Bausch & Lomb shares plunge on recall

From Wire Reports The Spokesman-Review

Shares of Bausch & Lomb Inc. plunged 17 percent Tuesday, a day after the eye-care company voluntarily suspended shipments of a contact lens solution linked by federal health officials to a fungal eye infection that can cause temporary blindness.

The stock, which peaked at $87.89 in July after more than two years of robust growth, dipped $9.79 to $47.65 in morning trading on the New York Stock Exchange. Analysts were worried the news could hurt sales of the company’s other products and cut their ratings on the shares.

Bausch & Lomb, which also makes contact lenses, ophthalmic drugs and vision-correction surgical instruments, said late Monday it would temporarily suspend U.S. shipments of its ReNu with MoistureLoc contact lens solution made at its Greenville, S.C., plant.

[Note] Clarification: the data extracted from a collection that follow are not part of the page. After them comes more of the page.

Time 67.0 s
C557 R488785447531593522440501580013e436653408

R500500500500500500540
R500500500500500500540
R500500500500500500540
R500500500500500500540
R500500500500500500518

Fungus symptoms can include blurry vision, pain or redness, increased sensitivity to light and excessive discharge from the eye. It is not transmitted from person to person.

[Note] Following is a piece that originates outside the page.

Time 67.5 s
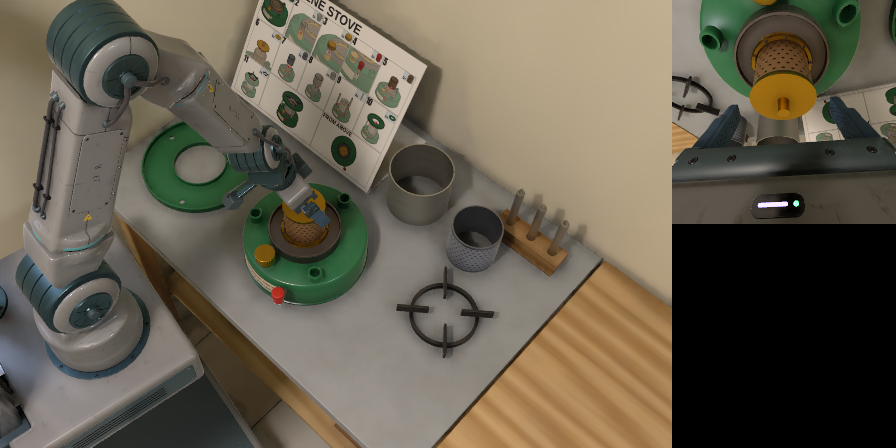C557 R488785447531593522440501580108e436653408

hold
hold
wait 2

Ford Motor Co. said Tuesday that it was recalling nearly 20,000 Mustang Cobra sports cars after receiving complaints that the back of the accelerator pedal could become caught in the floor carpeting and lead to a crash.

Ford told the National Highway Traffic Safety Administration in late January that it had received about 100 complaints and allegations of two crashes and one injury. The recall affects 19,140 Mustang Cobras from the 2003 and 2004 model years.

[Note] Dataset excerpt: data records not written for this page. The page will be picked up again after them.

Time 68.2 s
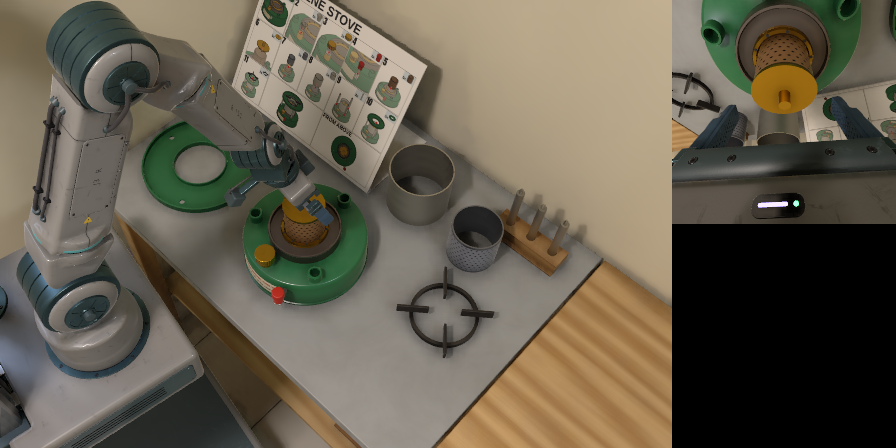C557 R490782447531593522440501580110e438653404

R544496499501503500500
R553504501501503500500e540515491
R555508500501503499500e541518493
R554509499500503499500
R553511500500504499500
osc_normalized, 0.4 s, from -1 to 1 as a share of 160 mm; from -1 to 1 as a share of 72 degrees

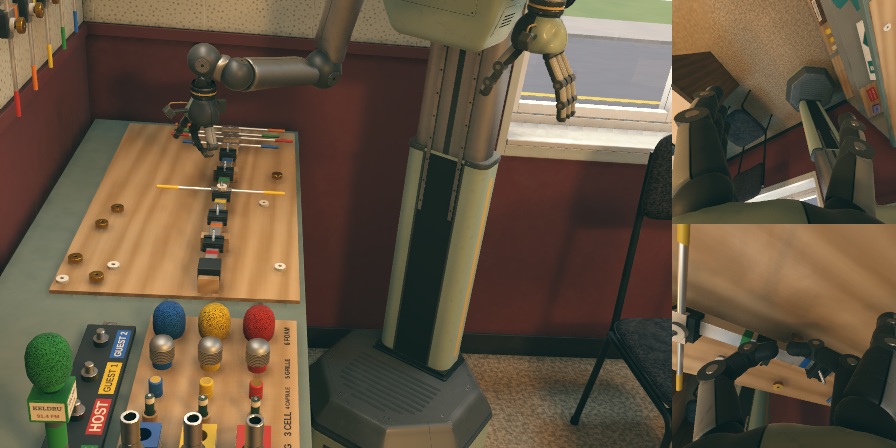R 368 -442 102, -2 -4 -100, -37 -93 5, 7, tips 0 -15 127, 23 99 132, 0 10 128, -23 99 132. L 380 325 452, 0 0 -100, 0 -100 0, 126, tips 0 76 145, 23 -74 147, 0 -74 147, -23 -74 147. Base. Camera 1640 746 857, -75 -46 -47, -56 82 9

•The Internal Revenue Service won approval from a federal court to ask PayPal to turn over information about people who might be evading taxes by hiding income in other countries, officials said Tuesday.

A federal court in San Jose, Calif., gave the IRS permission to ask PayPal Inc. — a company that enables online money transfers — for account information for American taxpayers who have bank accounts, credit cards or debit cards issued by financial institutions in more than 30 countries reputed to be tax havens.

Fidelity Investments and U.S. Trust Corp. have become the largest investors in United Airlines parent UAL Corp., new regulatory filings show, and now own one-fourth of the nation’s second-largest carrier based on revenue between them.

Fidelity bought just over 12 million shares last month for a 13 percent stake as of March 31, while U.S. Trust purchased 11.3 million shares and owns 12.2 percent of the company, according to filings Monday.